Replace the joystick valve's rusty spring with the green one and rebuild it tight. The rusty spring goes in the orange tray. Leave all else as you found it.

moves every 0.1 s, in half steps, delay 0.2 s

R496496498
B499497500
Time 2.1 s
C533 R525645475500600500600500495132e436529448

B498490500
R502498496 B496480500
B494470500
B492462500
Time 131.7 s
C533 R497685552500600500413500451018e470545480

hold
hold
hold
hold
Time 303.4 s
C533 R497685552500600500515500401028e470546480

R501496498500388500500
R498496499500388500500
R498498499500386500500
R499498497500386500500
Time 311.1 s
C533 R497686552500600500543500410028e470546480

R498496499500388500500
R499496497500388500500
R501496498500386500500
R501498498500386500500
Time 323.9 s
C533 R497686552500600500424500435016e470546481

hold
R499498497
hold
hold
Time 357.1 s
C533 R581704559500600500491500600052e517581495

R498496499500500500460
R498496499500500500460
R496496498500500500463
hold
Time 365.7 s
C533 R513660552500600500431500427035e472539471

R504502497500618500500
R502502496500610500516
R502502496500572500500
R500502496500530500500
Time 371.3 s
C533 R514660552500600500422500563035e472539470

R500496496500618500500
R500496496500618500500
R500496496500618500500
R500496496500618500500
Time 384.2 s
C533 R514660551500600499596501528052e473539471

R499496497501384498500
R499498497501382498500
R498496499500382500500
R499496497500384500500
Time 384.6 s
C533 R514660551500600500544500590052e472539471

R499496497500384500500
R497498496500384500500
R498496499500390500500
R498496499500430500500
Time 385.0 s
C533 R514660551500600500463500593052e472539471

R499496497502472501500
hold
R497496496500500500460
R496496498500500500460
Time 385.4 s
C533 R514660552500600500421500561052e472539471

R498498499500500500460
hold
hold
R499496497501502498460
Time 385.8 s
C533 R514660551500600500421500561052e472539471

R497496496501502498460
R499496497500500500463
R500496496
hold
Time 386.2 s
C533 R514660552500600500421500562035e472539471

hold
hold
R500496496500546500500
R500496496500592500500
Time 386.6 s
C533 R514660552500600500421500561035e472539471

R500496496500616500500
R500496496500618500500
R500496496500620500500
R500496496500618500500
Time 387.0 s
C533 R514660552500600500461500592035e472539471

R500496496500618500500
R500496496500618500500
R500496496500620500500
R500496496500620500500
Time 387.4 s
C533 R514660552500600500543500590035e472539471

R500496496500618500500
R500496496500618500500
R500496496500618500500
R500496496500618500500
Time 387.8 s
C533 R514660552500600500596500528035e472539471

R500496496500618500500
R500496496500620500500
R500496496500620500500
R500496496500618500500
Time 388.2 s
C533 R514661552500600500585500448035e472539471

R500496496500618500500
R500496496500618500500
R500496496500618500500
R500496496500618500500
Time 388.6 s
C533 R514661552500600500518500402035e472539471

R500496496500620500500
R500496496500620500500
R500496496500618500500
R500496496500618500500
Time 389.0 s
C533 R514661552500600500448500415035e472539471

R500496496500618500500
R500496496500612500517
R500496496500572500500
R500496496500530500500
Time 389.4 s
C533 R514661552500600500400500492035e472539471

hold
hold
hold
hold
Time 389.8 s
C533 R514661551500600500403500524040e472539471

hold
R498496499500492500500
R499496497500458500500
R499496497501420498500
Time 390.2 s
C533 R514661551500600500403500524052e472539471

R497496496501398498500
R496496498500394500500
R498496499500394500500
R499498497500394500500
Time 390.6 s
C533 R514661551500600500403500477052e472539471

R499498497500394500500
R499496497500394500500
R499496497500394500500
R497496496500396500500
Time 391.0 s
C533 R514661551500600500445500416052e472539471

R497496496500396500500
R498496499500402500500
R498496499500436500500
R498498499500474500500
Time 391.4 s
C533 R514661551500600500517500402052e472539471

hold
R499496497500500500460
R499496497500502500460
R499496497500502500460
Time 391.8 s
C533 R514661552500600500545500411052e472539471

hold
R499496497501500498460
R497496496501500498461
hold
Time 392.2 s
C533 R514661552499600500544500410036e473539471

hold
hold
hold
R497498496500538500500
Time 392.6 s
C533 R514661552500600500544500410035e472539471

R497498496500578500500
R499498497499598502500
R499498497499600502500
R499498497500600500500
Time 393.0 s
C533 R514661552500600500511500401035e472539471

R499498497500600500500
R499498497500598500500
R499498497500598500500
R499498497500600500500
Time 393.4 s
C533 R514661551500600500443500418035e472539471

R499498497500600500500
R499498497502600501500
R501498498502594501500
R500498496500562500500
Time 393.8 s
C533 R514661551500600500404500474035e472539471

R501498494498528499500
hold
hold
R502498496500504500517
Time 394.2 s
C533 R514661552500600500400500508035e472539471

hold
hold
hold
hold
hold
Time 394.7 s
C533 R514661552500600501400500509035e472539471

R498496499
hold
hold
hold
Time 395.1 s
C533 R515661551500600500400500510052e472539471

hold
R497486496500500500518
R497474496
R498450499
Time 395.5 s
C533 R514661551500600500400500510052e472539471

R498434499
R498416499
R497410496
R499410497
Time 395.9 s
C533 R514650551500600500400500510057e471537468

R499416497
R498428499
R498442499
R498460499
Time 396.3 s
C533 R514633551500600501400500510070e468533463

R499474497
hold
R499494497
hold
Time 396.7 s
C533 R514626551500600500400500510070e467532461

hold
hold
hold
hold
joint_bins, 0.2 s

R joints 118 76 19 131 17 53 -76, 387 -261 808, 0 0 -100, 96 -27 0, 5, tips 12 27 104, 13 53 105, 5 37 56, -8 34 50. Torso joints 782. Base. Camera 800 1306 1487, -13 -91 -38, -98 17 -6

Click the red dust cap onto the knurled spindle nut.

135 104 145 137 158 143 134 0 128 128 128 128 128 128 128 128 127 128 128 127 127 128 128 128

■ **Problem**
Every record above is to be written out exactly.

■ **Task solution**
Replace the joystick valve's rusty spring with the green one and rebuild it tight. The rusty spring goes in the orange tray. Leave all else as you found it.

moves every 0.1 s, in half steps, delay 0.2 s

R496496498
B499497500
Time 2.1 s
C533 R525645475500600500600500495132e436529448

B498490500
R502498496 B496480500
B494470500
B492462500
Time 131.7 s
C533 R497685552500600500413500451018e470545480

hold
hold
hold
hold
Time 303.4 s
C533 R497685552500600500515500401028e470546480

R501496498500388500500
R498496499500388500500
R498498499500386500500
R499498497500386500500
Time 311.1 s
C533 R497686552500600500543500410028e470546480

R498496499500388500500
R499496497500388500500
R501496498500386500500
R501498498500386500500
Time 323.9 s
C533 R497686552500600500424500435016e470546481

hold
R499498497
hold
hold
Time 357.1 s
C533 R581704559500600500491500600052e517581495

R498496499500500500460
R498496499500500500460
R496496498500500500463
hold
Time 365.7 s
C533 R513660552500600500431500427035e472539471

R504502497500618500500
R502502496500610500516
R502502496500572500500
R500502496500530500500
Time 371.3 s
C533 R514660552500600500422500563035e472539470

R500496496500618500500
R500496496500618500500
R500496496500618500500
R500496496500618500500
Time 384.2 s
C533 R514660551500600499596501528052e473539471

R499496497501384498500
R499498497501382498500
R498496499500382500500
R499496497500384500500
Time 384.6 s
C533 R514660551500600500544500590052e472539471

R499496497500384500500
R497498496500384500500
R498496499500390500500
R498496499500430500500
Time 385.0 s
C533 R514660551500600500463500593052e472539471

R499496497502472501500
hold
R497496496500500500460
R496496498500500500460
Time 385.4 s
C533 R514660552500600500421500561052e472539471

R498498499500500500460
hold
hold
R499496497501502498460
Time 385.8 s
C533 R514660551500600500421500561052e472539471

R497496496501502498460
R499496497500500500463
R500496496
hold
Time 386.2 s
C533 R514660552500600500421500562035e472539471

hold
hold
R500496496500546500500
R500496496500592500500
Time 386.6 s
C533 R514660552500600500421500561035e472539471

R500496496500616500500
R500496496500618500500
R500496496500620500500
R500496496500618500500
Time 387.0 s
C533 R514660552500600500461500592035e472539471

R500496496500618500500
R500496496500618500500
R500496496500620500500
R500496496500620500500
Time 387.4 s
C533 R514660552500600500543500590035e472539471

R500496496500618500500
R500496496500618500500
R500496496500618500500
R500496496500618500500
Time 387.8 s
C533 R514660552500600500596500528035e472539471

R500496496500618500500
R500496496500620500500
R500496496500620500500
R500496496500618500500
Time 388.2 s
C533 R514661552500600500585500448035e472539471

R500496496500618500500
R500496496500618500500
R500496496500618500500
R500496496500618500500
Time 388.6 s
C533 R514661552500600500518500402035e472539471

R500496496500620500500
R500496496500620500500
R500496496500618500500
R500496496500618500500
Time 389.0 s
C533 R514661552500600500448500415035e472539471

R500496496500618500500
R500496496500612500517
R500496496500572500500
R500496496500530500500
Time 389.4 s
C533 R514661552500600500400500492035e472539471

hold
hold
hold
hold
Time 389.8 s
C533 R514661551500600500403500524040e472539471

hold
R498496499500492500500
R499496497500458500500
R499496497501420498500
Time 390.2 s
C533 R514661551500600500403500524052e472539471

R497496496501398498500
R496496498500394500500
R498496499500394500500
R499498497500394500500
Time 390.6 s
C533 R514661551500600500403500477052e472539471

R499498497500394500500
R499496497500394500500
R499496497500394500500
R497496496500396500500
Time 391.0 s
C533 R514661551500600500445500416052e472539471

R497496496500396500500
R498496499500402500500
R498496499500436500500
R498498499500474500500
Time 391.4 s
C533 R514661551500600500517500402052e472539471

hold
R499496497500500500460
R499496497500502500460
R499496497500502500460
Time 391.8 s
C533 R514661552500600500545500411052e472539471

hold
R499496497501500498460
R497496496501500498461
hold
Time 392.2 s
C533 R514661552499600500544500410036e473539471

hold
hold
hold
R497498496500538500500
Time 392.6 s
C533 R514661552500600500544500410035e472539471

R497498496500578500500
R499498497499598502500
R499498497499600502500
R499498497500600500500
Time 393.0 s
C533 R514661552500600500511500401035e472539471

R499498497500600500500
R499498497500598500500
R499498497500598500500
R499498497500600500500
Time 393.4 s
C533 R514661551500600500443500418035e472539471

R499498497500600500500
R499498497502600501500
R501498498502594501500
R500498496500562500500
Time 393.8 s
C533 R514661551500600500404500474035e472539471

R501498494498528499500
hold
hold
R502498496500504500517
Time 394.2 s
C533 R514661552500600500400500508035e472539471

hold
hold
hold
hold
hold
Time 394.7 s
C533 R514661552500600501400500509035e472539471

R498496499
hold
hold
hold
Time 395.1 s
C533 R515661551500600500400500510052e472539471

hold
R497486496500500500518
R497474496
R498450499
Time 395.5 s
C533 R514661551500600500400500510052e472539471

R498434499
R498416499
R497410496
R499410497
Time 395.9 s
C533 R514650551500600500400500510057e471537468

R499416497
R498428499
R498442499
R498460499
Time 396.3 s
C533 R514633551500600501400500510070e468533463

R499474497
hold
R499494497
hold
Time 396.7 s
C533 R514626551500600500400500510070e467532461

hold
hold
hold
hold
joint_bins, 0.2 s

R joints 118 76 19 131 17 53 -76, 387 -261 808, 0 0 -100, 96 -27 0, 5, tips 12 27 104, 13 53 105, 5 37 56, -8 34 50. Torso joints 782. Base. Camera 800 1306 1487, -13 -91 -38, -98 17 -6

Click the red dust cap onto the knurled spindle nut.

135 104 145 137 158 143 134 0 128 128 128 128 128 128 128 128 127 128 128 127 127 128 128 128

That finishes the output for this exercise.